Mom chuckles at my enthusiasm, wiping her eyes she said "calm down Arthur we have many types of magic yes we can fly but we need brooms for that and we can't go to alley now but we have potions books in attic, it's a type of magic by cooking of some ingredients, we even have some basic potion kit as I was good at them when I was little, we will get it tomorrow from attic so you can read it okay" to which I just nodded

She suddenly exclaimed seeing clock on the wall "Dear lord look at the time its 10 pm, now go Arthur, it's time for your bed (another thing I hated about being a child is to go to sleep early), you have school tomorrow, we can talk about other things afterwards okay" she finished in stern tone

Not wanting to argue I went to bed but sleep couldn't claim me, I was still feeling shock of being in harry potter. I couldn't tell them about my reincarnation for obvious reasons. Planning for next course of action I didn't remember when I fell asleep.

2nd January 1982:

It was official till now nothing changed and plot still remains the same, Voldemort was defeated last year on Halloween and all country, celebration were there with no regard of statue of secrecy. Even I noticed there were lot of people in cloaks and weird clothing whispering excitedly together no doubt about Vodemort's defeat but shrugged later and didn't think of it much back then as I didn't knew that this was Harry Potter World; Other people were bound to notice something strange and some did but chalked it up as environmental phenomenon for owls and some charity group for the wizards and witches.

Today mom and dad went to leaky cauldron to check war status and sure it was official. I couldn't tell my parents about war status before for obvious reasons.

Last 2 months have been full of magic, anticipation and preparation – I studied hard enough that next year I am still considering for a 5th jump.

Now that I know in time I will be facing death eaters surely as I didn't wanted to sit out the war and in no way I was going to be slave of some madman, also I have some of my own ambition and dreams so I asked my parent's permission to join martial arts training using bullying as an excuse, it will help me with dexterity, strength, stamina and mostly to curb any bullying towards me but I didn't find any dojo or any instructor – I should have known those fan fictions were not reliable as who would open dojo in England.

There were boxing clubs but I did not have any interest in them and moreover physically I was still 8 years old so I just start doing cardio and got into soccer club at school. With all the free time I read all wizarding books that were available on potions and practice telekinesis, in no way I was going to call it wandless magic – for me it was telekinesis.
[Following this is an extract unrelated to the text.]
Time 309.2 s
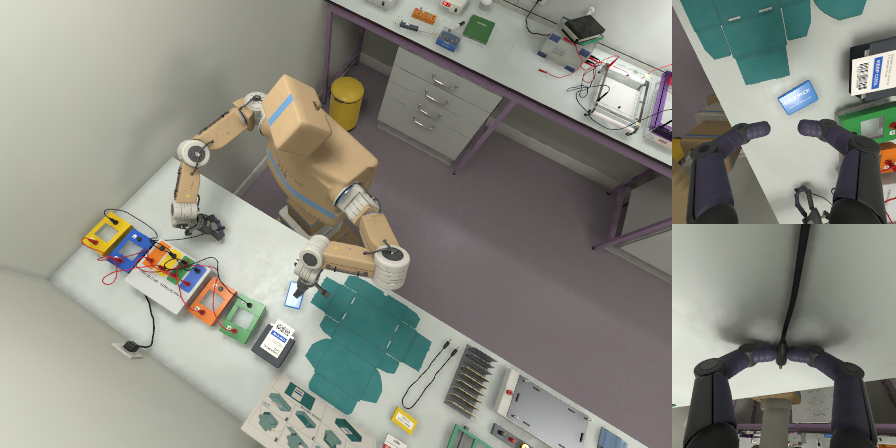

My mom said only powerful wizards can do it but my theory was that wands act as foci and wandless magic can be performed by everyone who start doing it early and need very high concentration but I was not going to contradict mom so I kept my mouth shut,

We or you could say my parents decided that my skills on wandless magic will be kept secret; I didn't tell them about my metmorphmagus abilities as I do not know if I have to register it by ministry and less they know the better it will be if things go south.

With practice now I was able to levitate some heavy objects easily, close and open the door with a wave of my hand, conjure some fire apparently I was good with conjuring fire but after some wandless magic I usually succumbed to exhaustion, wandless magic is very taxing but slowly and surely my limit is increasing – I don't know whether my magical pool is increasing or my body is trying to adapt to my magic – without any experts all I can do is theorize, I tried to do Transfiguration but was unable to do it no matter how many times I tried, it is the only wand based subject which continue to remain unreachable.
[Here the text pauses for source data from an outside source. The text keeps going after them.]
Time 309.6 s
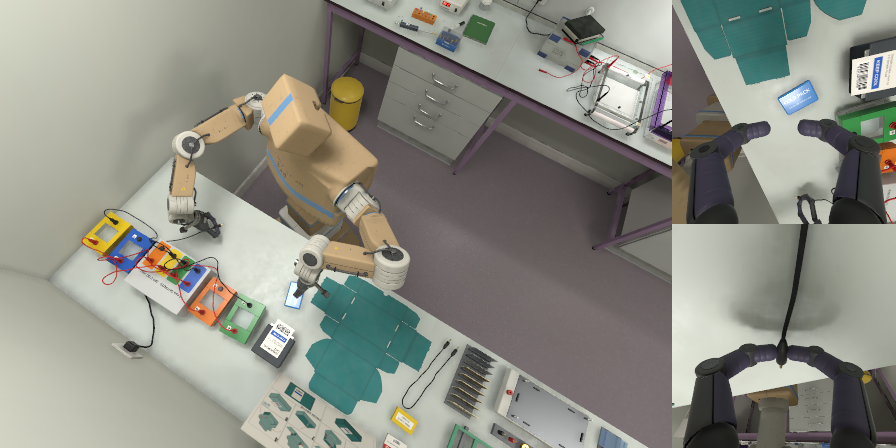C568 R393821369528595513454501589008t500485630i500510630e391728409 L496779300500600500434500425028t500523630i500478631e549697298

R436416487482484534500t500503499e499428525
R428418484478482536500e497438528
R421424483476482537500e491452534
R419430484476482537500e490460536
Also my mum taught me some wizarding culture. At least which she was able to remember and taught when she was little i.e.-

Flashback:

I was sitting across mom who was teaching me potion basics like how to cut, how to slice with some materials which were available in home or market

She said "Arthur, remember in a potion you can't make a single mistake, some substances are quite volatile to potions if steps are not followed"

First day of potion lab scene came to mind when Neville bungled up. I was hearing with rapt attention because I knew in 3 years I will be facing Snape and I wanted to be as much prepared as I can.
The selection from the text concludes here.